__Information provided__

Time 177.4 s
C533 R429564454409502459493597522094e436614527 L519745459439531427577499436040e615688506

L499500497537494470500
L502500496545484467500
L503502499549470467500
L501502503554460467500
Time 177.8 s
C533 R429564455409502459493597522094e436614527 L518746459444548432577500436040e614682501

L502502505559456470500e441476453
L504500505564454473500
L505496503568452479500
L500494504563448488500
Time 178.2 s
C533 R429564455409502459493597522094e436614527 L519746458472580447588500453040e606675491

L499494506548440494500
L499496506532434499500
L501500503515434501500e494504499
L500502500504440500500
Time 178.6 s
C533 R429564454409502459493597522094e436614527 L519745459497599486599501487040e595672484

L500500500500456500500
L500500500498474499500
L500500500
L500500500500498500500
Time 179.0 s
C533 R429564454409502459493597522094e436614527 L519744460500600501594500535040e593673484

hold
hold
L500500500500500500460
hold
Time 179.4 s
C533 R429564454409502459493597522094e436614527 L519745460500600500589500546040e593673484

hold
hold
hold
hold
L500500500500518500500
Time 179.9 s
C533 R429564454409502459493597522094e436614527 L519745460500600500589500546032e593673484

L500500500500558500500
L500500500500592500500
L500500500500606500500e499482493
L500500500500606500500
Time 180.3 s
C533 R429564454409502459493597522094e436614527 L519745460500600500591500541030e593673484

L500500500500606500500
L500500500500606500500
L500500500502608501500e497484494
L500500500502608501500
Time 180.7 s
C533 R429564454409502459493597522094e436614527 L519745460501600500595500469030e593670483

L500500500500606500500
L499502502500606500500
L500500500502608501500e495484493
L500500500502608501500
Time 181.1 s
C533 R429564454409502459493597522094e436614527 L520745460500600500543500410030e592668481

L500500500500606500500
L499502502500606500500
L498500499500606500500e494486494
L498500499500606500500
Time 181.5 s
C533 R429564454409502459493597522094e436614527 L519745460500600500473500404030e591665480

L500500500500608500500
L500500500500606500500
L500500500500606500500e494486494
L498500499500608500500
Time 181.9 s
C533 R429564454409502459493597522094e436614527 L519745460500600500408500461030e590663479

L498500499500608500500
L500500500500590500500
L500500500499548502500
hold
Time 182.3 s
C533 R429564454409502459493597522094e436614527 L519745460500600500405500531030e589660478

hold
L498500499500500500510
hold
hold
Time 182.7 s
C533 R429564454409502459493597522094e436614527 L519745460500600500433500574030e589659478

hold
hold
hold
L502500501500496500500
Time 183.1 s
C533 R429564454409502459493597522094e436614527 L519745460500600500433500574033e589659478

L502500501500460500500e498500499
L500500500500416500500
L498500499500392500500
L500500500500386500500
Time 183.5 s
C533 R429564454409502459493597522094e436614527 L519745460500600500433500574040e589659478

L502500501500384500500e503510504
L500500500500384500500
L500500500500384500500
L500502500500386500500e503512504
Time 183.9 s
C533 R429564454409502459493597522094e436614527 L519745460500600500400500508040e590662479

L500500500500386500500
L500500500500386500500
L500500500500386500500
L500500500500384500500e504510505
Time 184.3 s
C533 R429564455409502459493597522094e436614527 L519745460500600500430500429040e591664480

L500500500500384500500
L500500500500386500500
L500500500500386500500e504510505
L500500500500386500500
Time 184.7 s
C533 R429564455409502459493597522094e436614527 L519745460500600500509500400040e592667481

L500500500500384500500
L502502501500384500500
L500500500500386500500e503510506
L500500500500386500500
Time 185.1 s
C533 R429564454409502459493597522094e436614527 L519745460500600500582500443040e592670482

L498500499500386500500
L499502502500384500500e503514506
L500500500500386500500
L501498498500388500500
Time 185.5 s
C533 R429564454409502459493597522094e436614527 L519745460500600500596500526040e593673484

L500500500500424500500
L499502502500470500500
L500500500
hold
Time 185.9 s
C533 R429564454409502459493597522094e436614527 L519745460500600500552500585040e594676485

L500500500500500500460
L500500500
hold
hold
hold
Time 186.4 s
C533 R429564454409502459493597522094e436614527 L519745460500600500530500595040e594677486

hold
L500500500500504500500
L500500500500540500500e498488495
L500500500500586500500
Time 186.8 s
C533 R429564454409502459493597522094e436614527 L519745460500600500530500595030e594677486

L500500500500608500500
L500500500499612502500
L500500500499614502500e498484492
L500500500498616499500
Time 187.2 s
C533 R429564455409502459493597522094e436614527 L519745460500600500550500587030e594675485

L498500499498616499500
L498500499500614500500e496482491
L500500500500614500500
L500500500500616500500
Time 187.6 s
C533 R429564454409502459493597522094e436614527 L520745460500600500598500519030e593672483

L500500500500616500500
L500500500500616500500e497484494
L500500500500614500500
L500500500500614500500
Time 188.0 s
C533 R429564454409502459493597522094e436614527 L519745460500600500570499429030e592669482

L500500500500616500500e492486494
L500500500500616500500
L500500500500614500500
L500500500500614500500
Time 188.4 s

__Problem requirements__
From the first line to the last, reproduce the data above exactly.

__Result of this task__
Time 177.4 s
C533 R429564454409502459493597522094e436614527 L519745459439531427577499436040e615688506

L499500497537494470500
L502500496545484467500
L503502499549470467500
L501502503554460467500
Time 177.8 s
C533 R429564455409502459493597522094e436614527 L518746459444548432577500436040e614682501

L502502505559456470500e441476453
L504500505564454473500
L505496503568452479500
L500494504563448488500
Time 178.2 s
C533 R429564455409502459493597522094e436614527 L519746458472580447588500453040e606675491

L499494506548440494500
L499496506532434499500
L501500503515434501500e494504499
L500502500504440500500
Time 178.6 s
C533 R429564454409502459493597522094e436614527 L519745459497599486599501487040e595672484

L500500500500456500500
L500500500498474499500
L500500500
L500500500500498500500
Time 179.0 s
C533 R429564454409502459493597522094e436614527 L519744460500600501594500535040e593673484

hold
hold
L500500500500500500460
hold
Time 179.4 s
C533 R429564454409502459493597522094e436614527 L519745460500600500589500546040e593673484

hold
hold
hold
hold
L500500500500518500500
Time 179.9 s
C533 R429564454409502459493597522094e436614527 L519745460500600500589500546032e593673484

L500500500500558500500
L500500500500592500500
L500500500500606500500e499482493
L500500500500606500500
Time 180.3 s
C533 R429564454409502459493597522094e436614527 L519745460500600500591500541030e593673484

L500500500500606500500
L500500500500606500500
L500500500502608501500e497484494
L500500500502608501500
Time 180.7 s
C533 R429564454409502459493597522094e436614527 L519745460501600500595500469030e593670483

L500500500500606500500
L499502502500606500500
L500500500502608501500e495484493
L500500500502608501500
Time 181.1 s
C533 R429564454409502459493597522094e436614527 L520745460500600500543500410030e592668481

L500500500500606500500
L499502502500606500500
L498500499500606500500e494486494
L498500499500606500500
Time 181.5 s
C533 R429564454409502459493597522094e436614527 L519745460500600500473500404030e591665480

L500500500500608500500
L500500500500606500500
L500500500500606500500e494486494
L498500499500608500500
Time 181.9 s
C533 R429564454409502459493597522094e436614527 L519745460500600500408500461030e590663479

L498500499500608500500
L500500500500590500500
L500500500499548502500
hold
Time 182.3 s
C533 R429564454409502459493597522094e436614527 L519745460500600500405500531030e589660478

hold
L498500499500500500510
hold
hold
Time 182.7 s
C533 R429564454409502459493597522094e436614527 L519745460500600500433500574030e589659478

hold
hold
hold
L502500501500496500500
Time 183.1 s
C533 R429564454409502459493597522094e436614527 L519745460500600500433500574033e589659478

L502500501500460500500e498500499
L500500500500416500500
L498500499500392500500
L500500500500386500500
Time 183.5 s
C533 R429564454409502459493597522094e436614527 L519745460500600500433500574040e589659478

L502500501500384500500e503510504
L500500500500384500500
L500500500500384500500
L500502500500386500500e503512504
Time 183.9 s
C533 R429564454409502459493597522094e436614527 L519745460500600500400500508040e590662479

L500500500500386500500
L500500500500386500500
L500500500500386500500
L500500500500384500500e504510505
Time 184.3 s
C533 R429564455409502459493597522094e436614527 L519745460500600500430500429040e591664480

L500500500500384500500
L500500500500386500500
L500500500500386500500e504510505
L500500500500386500500
Time 184.7 s
C533 R429564455409502459493597522094e436614527 L519745460500600500509500400040e592667481

L500500500500384500500
L502502501500384500500
L500500500500386500500e503510506
L500500500500386500500
Time 185.1 s
C533 R429564454409502459493597522094e436614527 L519745460500600500582500443040e592670482

L498500499500386500500
L499502502500384500500e503514506
L500500500500386500500
L501498498500388500500
Time 185.5 s
C533 R429564454409502459493597522094e436614527 L519745460500600500596500526040e593673484

L500500500500424500500
L499502502500470500500
L500500500
hold
Time 185.9 s
C533 R429564454409502459493597522094e436614527 L519745460500600500552500585040e594676485

L500500500500500500460
L500500500
hold
hold
hold
Time 186.4 s
C533 R429564454409502459493597522094e436614527 L519745460500600500530500595040e594677486

hold
L500500500500504500500
L500500500500540500500e498488495
L500500500500586500500
Time 186.8 s
C533 R429564454409502459493597522094e436614527 L519745460500600500530500595030e594677486

L500500500500608500500
L500500500499612502500
L500500500499614502500e498484492
L500500500498616499500
Time 187.2 s
C533 R429564455409502459493597522094e436614527 L519745460500600500550500587030e594675485

L498500499498616499500
L498500499500614500500e496482491
L500500500500614500500
L500500500500616500500
Time 187.6 s
C533 R429564454409502459493597522094e436614527 L520745460500600500598500519030e593672483

L500500500500616500500
L500500500500616500500e497484494
L500500500500614500500
L500500500500614500500
Time 188.0 s
C533 R429564454409502459493597522094e436614527 L519745460500600500570499429030e592669482

L500500500500616500500e492486494
L500500500500616500500
L500500500500614500500
L500500500500614500500
Time 188.4 s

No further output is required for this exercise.